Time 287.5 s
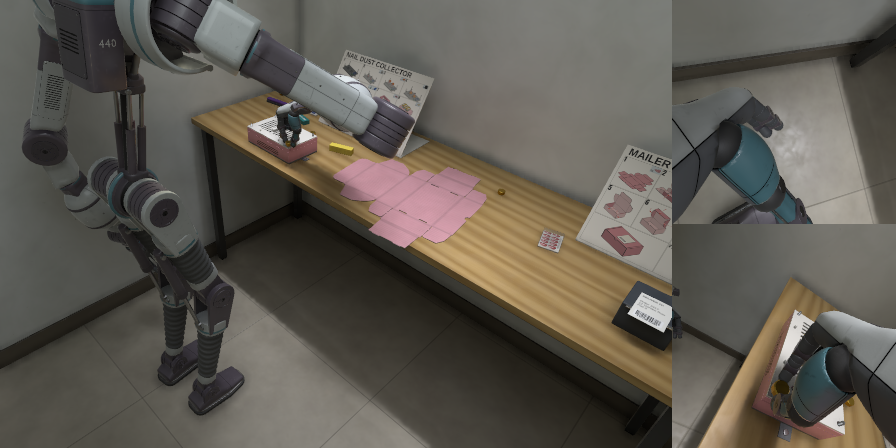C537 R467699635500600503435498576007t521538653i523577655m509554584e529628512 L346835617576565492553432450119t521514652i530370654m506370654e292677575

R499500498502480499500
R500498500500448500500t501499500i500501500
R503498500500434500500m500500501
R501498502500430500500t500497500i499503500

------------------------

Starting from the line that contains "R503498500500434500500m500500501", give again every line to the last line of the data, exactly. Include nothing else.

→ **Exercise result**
R503498500500434500500m500500501
R501498502500430500500t500497500i499503500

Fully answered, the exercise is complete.